Liputan6.com, Jakarta Pemerintah terus berkomitmen terhadap pelaksanaan Program Sejuta Rumah, meskipun hingga saat ini capaiannya baru 25 persen dari target pada 2019 menjadi 5 juta dari 7,6 juta unit di 2014 berdasarkan konsep penghunian.
Seperti yang dilansir dari Rumah.com, Strategi Pemerintah Kejar Target Satu Juta Rumah, Direktur Pendayagunaan Sumber Pembiayaan Perumahan, Ditjen Pembiayaan Perumahan Kementerian Pekerjaan Umum dan Perumahan Rakyat (PUPR), Baby Setiawati, menyatakan, “Karena itu kita terus mendorong untuk selesaikan backlog.”
“Konkretnya kami mendorong sumber dana lain selain APBN, salah satunya seperti Efek Beragun Aset Surat Partisipasi (EBA-SP). Dana EBA-SP ini merupakan dana jangka panjang yang bisa digunakan perbankan untuk menyalurkan KPR kepada para masyarakat berpenghasilan rendah,” jelas Baby.
Advertisement
“Selain itu pemerintah juga terus mengupayakan lewat kemudahan perizinan dan aturan-aturan. Seperti saat ini, Kementerian Dalam Negeri akan menindaklanjuti instruksi presiden soal penyederhanaan izin sehingga bisa jadi payung hukum bagi daerah untuk bikin Perda,” tambahnya.
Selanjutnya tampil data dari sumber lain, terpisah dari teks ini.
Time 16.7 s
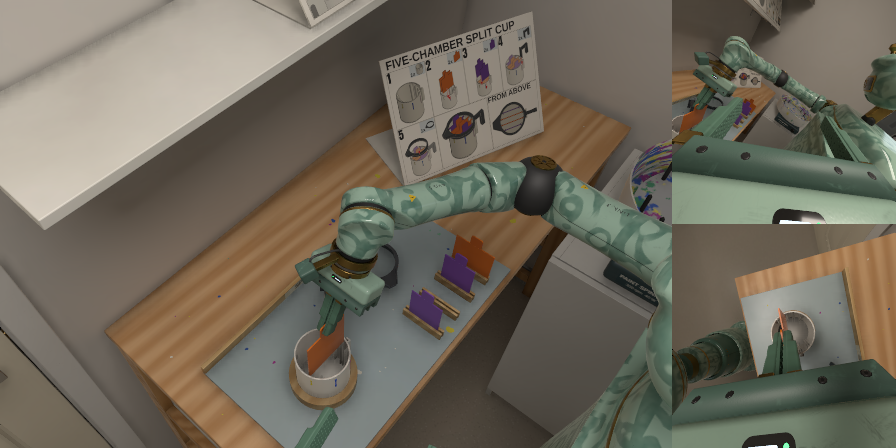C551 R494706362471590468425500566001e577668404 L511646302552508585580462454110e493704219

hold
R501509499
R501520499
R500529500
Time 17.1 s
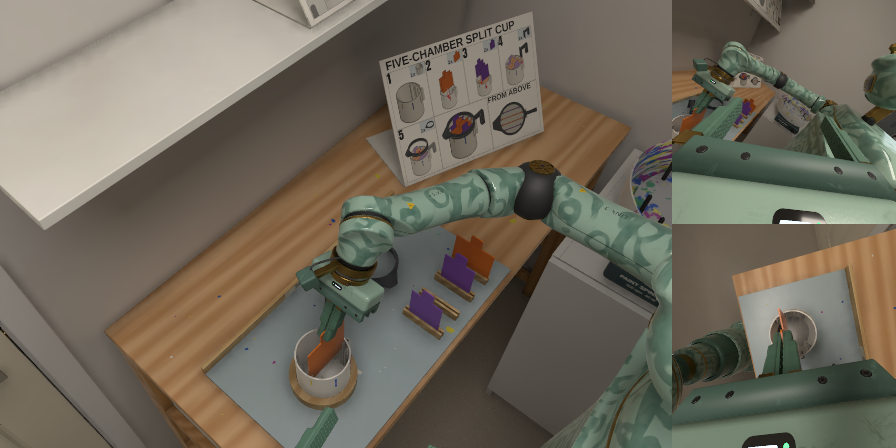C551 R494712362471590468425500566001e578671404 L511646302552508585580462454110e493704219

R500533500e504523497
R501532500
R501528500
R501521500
Baby mengakui, keberadaan dana jangka panjang yang cukup besar memang dibutuhkan untuk memenuhi penerbitan KPR yang terjangkau, demi suksesnya program ini.
Pemerintah dan BTN Tawarkan KMK
Karena itu, Kementerian PUPR terus melancarkan beragam terobosannya. Salah satunya dengan bekerjasama dengan PT Bank Tabungan Negara Tbk (BTN) untuk menawarkan produk pada para kontraktor berupa Kredit Modal Kerja (KMK) Kontraktor dan Fasilitas Bank Garansi.
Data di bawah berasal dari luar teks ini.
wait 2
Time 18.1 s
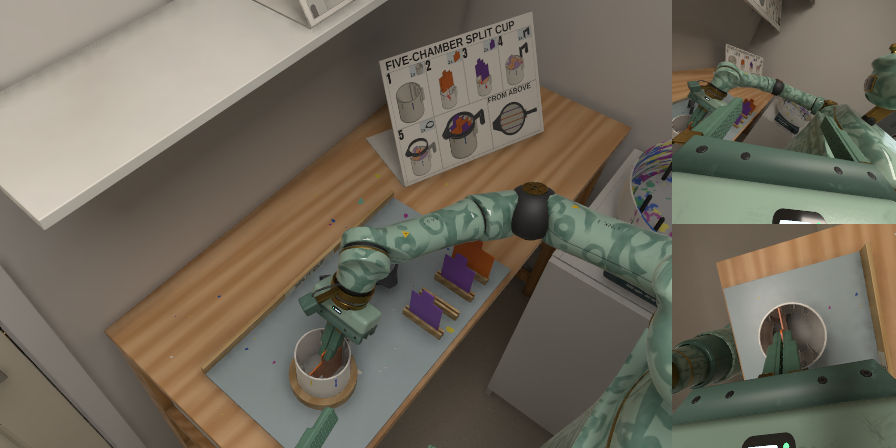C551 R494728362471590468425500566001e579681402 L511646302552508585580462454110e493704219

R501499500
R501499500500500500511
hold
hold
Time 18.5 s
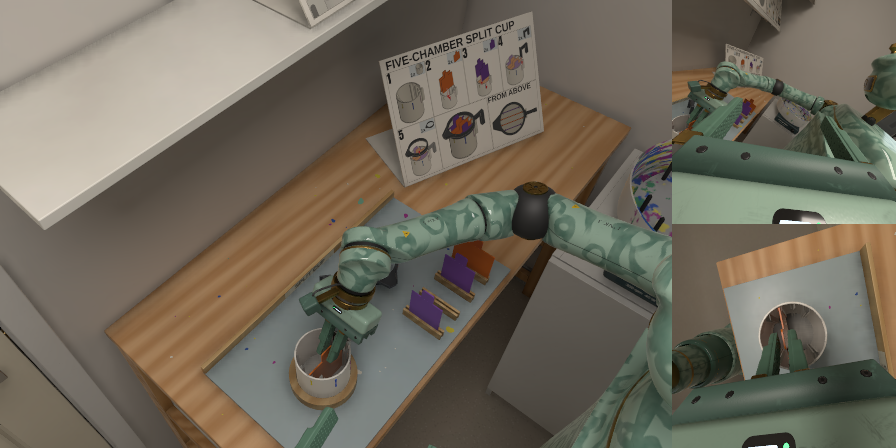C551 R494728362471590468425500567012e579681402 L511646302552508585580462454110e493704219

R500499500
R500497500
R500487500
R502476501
“Saat ini kita terus melakukan percepatan untuk menyediakan rumah, karena hingga Agustus ini progres fisik baru mencapai 25 persen,” kata Dirjen Penyediaan Perumahan Kementerian PUPR, Syarif Burhanuddin, dalam keterangan tertulisnya, Rabu (17/8/2016).
“Maka pada hari ini kita ingin sampaikan pada para mitra untuk mengejar target,” ia menambahkan.
Syarif meminta agar para kontraktor dapat memanfaatkan tawaran tersebut guna mendukung percepatan pembangunan perumahan.
“Produk itu merupakan jaminan yang dikeluarkan oleh bank atas permintaan nasabah untuk menjamin resiko tertentu yang mungkin timbul apabila nasabah tidak dapat menjalankan kewajibannya dengan baik kepada pihak yang menerima jaminan,” jelasnya.
Syarif menambahkan, sebagi bukti keseriusan pemerintah, pada tahun 2015 lalu anggaran untuk perumahan sebesar Rp7,7 triliun, dan pada 2016 ini anggarannya meningkat menjadi Rp8,1 triliun.
“Saya berharap kita bisa memaksimalkan sisa empat bulan yang ada secara efektif untuk melakukan pengerjaan proyek. Untuk percepatan, pekerjaan dilakukan 2 shift, dan kalau ternyata masih belum terkejar lakukan dalam 3 shift.” tuturnya.